Most people don’t consciously think of it this way, but people don’t usually know why their own memes spread.
You mean like the fact that criminals can make Unbreakable Vows not to commit crimes, as an alternative to permanent trauma and probable death in Azkaban? (other criminals can power them for a reduction in sentence time or as part of the same type of bargain—permanent loss of some magical power is still better than Azkaban)
Sure, but that’s only just scratching the surface.
Why can anyone commit crimes? Why can wizards lie, or fight except in self defense? The Trust Machine is the pearl of great price, and even wizards would build it.
If everyone was under an unbreakable vow not to commit crimes, Voldemort (who has horcruxes and can’t die from something as simple as an unbreakable vow) would just need to get one law passed saying that all must obey him. Vows against lying can be bypassed with memory charms, so they’re not really any better then veritaserum.
The Vow doesn’t kill you if you violate it, it makes you unable to violate it.
Voldemort can’t get the law passed that everyone must obey him because the law-passers are vowed not to be intimidated by snake-nazis.
Its vows all the way down.
It kills you if you violate it.
That’s the official version. Given the details in the chapter where Harry makes the vow and the details in this chapter where it mentions Harry being unable to give the final order, it seems like in the HPMoR verse that isn’t how it works.
Actually, the one wow I really do not get all wizards are not under is very simple.

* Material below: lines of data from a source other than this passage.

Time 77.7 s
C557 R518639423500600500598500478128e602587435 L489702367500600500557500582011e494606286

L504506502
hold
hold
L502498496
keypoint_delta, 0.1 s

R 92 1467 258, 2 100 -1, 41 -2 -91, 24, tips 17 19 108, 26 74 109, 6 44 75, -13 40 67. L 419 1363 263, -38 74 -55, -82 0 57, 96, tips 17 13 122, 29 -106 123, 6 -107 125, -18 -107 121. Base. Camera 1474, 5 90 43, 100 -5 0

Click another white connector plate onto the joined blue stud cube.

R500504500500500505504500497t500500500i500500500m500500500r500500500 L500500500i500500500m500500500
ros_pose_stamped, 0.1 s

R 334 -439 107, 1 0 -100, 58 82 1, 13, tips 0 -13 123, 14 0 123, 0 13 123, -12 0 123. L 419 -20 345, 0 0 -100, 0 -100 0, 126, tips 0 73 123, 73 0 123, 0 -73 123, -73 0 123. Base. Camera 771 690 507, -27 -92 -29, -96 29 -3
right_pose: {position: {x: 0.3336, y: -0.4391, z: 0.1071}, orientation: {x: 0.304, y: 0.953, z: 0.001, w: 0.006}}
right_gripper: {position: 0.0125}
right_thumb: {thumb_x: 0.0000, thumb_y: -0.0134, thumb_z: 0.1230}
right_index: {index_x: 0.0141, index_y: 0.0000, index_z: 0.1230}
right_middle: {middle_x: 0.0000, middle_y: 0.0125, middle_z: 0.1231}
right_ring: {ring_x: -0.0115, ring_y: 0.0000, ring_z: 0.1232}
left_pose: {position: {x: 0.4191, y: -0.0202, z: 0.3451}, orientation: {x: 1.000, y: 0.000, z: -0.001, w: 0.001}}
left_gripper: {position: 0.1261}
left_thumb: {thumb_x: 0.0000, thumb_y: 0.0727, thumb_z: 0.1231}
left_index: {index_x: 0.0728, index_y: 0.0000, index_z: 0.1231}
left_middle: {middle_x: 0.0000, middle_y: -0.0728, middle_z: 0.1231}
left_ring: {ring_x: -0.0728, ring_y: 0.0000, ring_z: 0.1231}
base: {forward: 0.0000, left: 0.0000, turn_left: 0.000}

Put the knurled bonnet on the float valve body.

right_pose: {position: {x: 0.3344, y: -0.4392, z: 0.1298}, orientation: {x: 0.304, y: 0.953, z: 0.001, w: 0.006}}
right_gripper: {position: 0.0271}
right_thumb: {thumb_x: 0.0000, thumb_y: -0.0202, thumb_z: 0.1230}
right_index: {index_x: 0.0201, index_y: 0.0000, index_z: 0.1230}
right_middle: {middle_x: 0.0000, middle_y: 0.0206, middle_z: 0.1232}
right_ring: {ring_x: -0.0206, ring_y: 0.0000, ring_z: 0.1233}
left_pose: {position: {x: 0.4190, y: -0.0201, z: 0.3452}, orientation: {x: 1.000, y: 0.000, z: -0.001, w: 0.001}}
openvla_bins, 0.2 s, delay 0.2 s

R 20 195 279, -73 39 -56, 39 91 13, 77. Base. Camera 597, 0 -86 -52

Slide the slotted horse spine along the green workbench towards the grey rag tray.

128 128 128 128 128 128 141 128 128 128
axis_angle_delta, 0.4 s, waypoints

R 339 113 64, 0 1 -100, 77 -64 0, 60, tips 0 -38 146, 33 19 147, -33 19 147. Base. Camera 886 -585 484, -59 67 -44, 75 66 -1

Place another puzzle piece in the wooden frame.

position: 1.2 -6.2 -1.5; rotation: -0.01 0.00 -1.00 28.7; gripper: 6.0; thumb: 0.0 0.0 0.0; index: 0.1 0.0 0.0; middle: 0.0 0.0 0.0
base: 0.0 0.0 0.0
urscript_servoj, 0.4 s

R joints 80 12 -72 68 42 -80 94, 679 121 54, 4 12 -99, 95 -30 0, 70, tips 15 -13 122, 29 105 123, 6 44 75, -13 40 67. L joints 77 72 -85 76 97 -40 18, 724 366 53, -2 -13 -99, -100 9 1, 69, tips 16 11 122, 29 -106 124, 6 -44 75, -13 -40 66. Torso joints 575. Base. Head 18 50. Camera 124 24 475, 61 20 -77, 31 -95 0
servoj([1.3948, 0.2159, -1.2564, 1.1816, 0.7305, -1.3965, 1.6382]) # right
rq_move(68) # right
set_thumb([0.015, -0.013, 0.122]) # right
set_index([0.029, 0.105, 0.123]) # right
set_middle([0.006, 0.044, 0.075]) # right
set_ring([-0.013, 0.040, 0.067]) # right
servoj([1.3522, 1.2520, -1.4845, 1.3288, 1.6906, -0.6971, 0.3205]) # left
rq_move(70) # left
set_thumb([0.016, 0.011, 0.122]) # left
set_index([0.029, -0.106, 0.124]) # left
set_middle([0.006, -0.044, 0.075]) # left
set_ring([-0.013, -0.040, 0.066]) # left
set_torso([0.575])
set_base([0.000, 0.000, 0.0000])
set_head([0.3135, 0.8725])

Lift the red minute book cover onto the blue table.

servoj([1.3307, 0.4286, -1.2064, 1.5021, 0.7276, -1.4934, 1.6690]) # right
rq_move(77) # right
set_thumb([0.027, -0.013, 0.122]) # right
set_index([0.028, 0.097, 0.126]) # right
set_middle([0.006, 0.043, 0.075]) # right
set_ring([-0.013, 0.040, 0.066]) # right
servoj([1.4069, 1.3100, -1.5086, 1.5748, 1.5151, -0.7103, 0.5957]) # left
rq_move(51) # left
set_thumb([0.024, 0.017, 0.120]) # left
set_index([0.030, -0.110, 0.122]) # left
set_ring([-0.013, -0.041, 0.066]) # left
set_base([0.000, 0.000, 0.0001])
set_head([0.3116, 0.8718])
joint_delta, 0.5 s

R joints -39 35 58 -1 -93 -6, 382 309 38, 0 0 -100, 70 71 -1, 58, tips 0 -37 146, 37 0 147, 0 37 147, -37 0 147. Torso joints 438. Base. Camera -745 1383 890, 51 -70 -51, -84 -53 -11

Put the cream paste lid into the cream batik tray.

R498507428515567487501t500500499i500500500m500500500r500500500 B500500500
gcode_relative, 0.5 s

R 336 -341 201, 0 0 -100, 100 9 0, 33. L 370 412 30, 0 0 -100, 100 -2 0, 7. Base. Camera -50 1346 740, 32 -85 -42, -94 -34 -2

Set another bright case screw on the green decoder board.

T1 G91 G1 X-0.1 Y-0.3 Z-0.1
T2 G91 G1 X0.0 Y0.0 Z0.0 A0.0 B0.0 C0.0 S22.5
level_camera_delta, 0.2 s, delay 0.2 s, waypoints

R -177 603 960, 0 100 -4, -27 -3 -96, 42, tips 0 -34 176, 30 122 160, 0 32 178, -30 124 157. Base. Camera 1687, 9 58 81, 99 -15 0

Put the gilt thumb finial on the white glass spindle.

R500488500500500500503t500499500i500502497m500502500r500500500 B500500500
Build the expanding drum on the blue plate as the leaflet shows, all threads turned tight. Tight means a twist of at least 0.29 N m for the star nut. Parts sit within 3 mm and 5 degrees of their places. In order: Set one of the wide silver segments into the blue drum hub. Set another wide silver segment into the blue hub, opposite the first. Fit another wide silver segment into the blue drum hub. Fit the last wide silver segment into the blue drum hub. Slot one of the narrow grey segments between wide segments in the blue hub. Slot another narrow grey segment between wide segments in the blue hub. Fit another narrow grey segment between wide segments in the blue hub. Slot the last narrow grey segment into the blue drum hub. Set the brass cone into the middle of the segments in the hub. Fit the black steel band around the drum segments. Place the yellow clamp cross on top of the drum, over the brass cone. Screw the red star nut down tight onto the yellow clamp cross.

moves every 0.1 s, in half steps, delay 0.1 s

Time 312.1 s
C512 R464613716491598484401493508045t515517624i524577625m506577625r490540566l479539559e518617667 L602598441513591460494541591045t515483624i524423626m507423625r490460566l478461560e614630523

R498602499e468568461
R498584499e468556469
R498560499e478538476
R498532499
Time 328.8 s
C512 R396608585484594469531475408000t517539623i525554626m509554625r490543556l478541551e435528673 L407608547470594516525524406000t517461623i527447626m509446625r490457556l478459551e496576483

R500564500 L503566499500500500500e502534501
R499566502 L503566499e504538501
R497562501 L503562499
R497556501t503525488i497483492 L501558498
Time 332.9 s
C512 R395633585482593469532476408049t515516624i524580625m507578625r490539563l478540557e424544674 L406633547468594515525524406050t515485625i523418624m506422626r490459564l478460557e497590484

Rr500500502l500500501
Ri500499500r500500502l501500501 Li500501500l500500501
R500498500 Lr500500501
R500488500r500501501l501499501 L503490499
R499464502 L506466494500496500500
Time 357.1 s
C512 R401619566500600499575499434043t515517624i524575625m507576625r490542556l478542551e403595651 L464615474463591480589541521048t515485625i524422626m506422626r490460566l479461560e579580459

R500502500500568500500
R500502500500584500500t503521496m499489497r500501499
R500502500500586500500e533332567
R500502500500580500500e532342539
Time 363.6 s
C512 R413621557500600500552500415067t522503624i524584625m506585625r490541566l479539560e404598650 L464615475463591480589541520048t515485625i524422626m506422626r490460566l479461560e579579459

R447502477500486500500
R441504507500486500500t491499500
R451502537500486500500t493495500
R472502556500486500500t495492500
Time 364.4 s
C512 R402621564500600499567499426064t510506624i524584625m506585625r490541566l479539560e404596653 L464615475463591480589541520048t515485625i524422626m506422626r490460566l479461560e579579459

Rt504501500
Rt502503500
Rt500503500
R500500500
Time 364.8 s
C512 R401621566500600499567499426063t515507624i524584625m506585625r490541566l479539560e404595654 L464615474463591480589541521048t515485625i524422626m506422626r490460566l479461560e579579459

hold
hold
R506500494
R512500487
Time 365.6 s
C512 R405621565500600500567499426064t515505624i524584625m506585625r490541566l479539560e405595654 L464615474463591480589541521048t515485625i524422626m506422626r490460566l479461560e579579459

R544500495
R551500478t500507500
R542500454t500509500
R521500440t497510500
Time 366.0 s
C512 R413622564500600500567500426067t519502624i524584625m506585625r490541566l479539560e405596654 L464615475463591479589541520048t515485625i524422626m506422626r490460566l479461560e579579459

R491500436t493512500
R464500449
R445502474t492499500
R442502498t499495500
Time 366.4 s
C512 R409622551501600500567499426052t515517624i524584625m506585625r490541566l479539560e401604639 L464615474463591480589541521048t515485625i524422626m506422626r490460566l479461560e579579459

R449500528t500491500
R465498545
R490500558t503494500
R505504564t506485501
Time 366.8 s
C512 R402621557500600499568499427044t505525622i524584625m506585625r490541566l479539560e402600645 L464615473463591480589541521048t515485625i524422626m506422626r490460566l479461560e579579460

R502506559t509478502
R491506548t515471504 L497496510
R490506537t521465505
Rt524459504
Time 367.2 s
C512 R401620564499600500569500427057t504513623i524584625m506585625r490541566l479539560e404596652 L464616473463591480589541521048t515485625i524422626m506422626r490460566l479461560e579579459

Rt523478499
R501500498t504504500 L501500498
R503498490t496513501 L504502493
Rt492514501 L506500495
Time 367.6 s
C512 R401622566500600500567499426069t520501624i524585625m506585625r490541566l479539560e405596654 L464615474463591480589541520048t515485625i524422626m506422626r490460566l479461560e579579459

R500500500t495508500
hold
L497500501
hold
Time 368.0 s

Merlin laid down his interdict due to a crisis of magic being used in wars in utterly unrestrained ways. Blocking people from learning certain kinds of magic is a daft way of stopping that. What you do is you take every single wizarding child of 8, and make them swear to never use any magic that would harm more than one person. Still free to fight, still free to defend themselves, just noone capable of area effect magics of destruction anymore.
How do we know the crisis was war, and not (for example) people gradually reinventing the arts with which the Atlanteans destroyed themselves?
The description of the founding of the wizengamot. War is probably not a very descriptive term for what was going on before it—The political structure implies that it is what came after a period of feuding families. In this case, feuding families with magical might backing up the kind of stupidity bloodfeuds cause.